27 de novembro de 2025 8 min
Precatório trabalhista: o que muda no recebimento

Precatório trabalhista surge quando órgão público ou entidade submetida ao regime de precatórios é condenado na Justiça do Trabalho. O crédito geralmente tem natureza alimentar, mas o pagamento segue regras de requisitório contra a Fazenda Pública.

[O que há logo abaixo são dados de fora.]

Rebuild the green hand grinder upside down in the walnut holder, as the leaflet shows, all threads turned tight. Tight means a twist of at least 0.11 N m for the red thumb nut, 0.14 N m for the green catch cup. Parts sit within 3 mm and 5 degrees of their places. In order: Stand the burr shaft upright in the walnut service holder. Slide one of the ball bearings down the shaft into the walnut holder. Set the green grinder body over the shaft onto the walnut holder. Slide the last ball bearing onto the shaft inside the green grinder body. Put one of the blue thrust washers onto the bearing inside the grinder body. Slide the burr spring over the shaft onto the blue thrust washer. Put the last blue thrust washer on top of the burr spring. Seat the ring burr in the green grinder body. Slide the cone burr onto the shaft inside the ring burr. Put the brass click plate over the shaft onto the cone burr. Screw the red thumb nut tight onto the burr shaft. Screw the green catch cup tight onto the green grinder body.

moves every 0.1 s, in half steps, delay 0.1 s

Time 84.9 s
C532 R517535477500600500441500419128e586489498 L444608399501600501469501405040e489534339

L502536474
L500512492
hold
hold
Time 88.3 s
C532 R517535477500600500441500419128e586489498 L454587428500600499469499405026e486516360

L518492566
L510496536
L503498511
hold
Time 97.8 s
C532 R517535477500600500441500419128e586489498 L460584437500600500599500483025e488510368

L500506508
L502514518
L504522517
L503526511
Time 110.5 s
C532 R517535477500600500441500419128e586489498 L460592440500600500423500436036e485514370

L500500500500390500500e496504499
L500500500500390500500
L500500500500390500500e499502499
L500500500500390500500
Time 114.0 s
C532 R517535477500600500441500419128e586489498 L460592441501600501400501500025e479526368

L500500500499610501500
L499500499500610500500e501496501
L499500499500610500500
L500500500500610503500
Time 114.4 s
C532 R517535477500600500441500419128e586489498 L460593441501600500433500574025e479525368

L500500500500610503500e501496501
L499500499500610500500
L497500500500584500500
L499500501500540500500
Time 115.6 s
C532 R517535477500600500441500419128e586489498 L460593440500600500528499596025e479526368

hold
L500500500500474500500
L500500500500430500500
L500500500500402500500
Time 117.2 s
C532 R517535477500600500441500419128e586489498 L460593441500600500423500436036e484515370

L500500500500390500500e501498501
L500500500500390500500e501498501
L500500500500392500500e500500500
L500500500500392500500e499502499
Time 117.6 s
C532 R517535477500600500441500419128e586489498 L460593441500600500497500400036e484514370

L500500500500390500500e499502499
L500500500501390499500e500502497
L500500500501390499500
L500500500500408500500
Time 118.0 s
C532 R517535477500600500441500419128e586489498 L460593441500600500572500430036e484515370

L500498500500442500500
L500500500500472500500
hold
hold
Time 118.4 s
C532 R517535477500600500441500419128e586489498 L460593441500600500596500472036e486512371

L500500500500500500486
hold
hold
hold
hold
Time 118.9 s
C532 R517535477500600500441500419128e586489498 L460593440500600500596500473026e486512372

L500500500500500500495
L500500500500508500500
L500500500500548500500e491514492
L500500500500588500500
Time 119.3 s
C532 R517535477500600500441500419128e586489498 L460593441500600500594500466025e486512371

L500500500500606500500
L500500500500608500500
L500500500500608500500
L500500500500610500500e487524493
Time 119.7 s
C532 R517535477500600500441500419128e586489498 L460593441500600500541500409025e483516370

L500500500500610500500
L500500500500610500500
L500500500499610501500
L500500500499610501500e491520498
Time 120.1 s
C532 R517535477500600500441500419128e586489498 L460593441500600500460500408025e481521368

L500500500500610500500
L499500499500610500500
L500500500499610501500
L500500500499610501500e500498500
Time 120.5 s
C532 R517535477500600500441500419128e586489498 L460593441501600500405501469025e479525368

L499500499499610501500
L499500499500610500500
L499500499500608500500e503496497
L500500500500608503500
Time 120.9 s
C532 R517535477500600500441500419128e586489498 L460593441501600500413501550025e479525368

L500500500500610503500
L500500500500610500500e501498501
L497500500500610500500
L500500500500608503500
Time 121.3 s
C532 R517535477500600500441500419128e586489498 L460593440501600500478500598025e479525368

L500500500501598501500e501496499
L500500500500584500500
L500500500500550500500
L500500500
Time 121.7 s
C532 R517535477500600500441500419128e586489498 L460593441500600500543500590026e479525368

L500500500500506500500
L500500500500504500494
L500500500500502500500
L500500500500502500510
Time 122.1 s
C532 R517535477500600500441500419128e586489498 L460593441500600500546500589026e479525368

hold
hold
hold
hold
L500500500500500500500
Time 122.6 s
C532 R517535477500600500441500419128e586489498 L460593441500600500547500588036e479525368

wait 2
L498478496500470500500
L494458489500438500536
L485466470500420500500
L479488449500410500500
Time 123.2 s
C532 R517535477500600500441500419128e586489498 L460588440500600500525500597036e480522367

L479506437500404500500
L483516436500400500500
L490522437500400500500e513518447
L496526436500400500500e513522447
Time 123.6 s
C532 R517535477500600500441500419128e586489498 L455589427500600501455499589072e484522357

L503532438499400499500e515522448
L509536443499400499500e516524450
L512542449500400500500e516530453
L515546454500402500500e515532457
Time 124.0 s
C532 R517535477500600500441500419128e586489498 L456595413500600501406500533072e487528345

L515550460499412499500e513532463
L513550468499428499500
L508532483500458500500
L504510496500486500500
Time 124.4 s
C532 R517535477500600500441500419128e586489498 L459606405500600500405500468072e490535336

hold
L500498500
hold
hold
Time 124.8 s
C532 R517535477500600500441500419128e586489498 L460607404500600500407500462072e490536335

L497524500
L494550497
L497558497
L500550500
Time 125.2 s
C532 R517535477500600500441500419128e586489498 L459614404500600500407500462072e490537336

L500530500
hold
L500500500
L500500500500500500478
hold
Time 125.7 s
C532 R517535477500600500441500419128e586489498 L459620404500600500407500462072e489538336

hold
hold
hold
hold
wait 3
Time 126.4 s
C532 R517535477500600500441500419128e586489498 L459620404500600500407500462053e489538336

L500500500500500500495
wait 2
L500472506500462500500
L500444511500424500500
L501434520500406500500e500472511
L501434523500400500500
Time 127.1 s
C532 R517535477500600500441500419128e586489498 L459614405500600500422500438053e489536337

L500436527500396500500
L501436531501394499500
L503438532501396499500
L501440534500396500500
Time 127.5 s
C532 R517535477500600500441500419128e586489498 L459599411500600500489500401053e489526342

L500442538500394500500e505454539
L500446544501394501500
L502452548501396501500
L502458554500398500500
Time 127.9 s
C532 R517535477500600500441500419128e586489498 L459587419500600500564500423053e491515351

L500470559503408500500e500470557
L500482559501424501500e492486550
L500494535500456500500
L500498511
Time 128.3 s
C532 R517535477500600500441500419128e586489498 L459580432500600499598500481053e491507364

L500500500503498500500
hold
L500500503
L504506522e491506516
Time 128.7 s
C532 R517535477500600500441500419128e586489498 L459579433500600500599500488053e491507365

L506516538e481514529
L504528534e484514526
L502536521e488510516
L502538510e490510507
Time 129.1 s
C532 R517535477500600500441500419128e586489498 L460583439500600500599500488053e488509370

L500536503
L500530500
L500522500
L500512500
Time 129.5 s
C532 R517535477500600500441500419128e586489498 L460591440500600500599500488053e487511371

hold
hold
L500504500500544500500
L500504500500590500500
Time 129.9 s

Definição jurídica em linguagem clara

A lógica do precatório é diferente da cobrança contra particulares: o credor não penhora diretamente bens do Estado, mas ingressa em um regime constitucional de pagamento.

Como funciona na prática

  1. O credor vence a ação e a decisão transita em julgado.
  2. O valor é liquidado e pode ser discutido pela Fazenda Pública.
  3. O juízo expede RPV ou precatório, conforme o valor.
  4. O tribunal autua e organiza o requisitório na fila correta.
  5. O ente devedor deposita o valor quando chega a vez orçamentária.
  6. O juízo autoriza o levantamento por alvará ou procedimento equivalente.

Pontos essenciais

  • Justiça do Trabalho: pode reconhecer o crédito, mas o pagamento por ente público seguirá regime de RPV ou precatório.
  • ente público: quando é devedor, submete o pagamento à Constituição e não à execução patrimonial comum.
  • crédito alimentar: a preferência especial incide sobre créditos de natureza alimentar, dentro de limites legais.
  • RPV trabalhista: é usada quando o valor está dentro do limite legal do ente devedor.
  • precatório: é necessário quando o crédito trabalhista supera o limite da RPV.
  • retenções legais: podem incluir imposto, contribuição previdenciária e descontos determinados na sentença.

Base jurídica

Precatórios são regidos por disciplina constitucional própria: ordem de apresentação, natureza do crédito, preferências e limites de RPV devem ser verificados à luz do art. 100 da CF.

Documentos que o credor deve guardar

  • documento de identidade e CPF;
  • comprovante de endereço;
  • número do processo e do precatório/RPV, quando existir;
  • certidão de objeto e pé;
  • cópia da decisão, cálculos ou requisitório;
  • procuração e contrato de honorários, se houver.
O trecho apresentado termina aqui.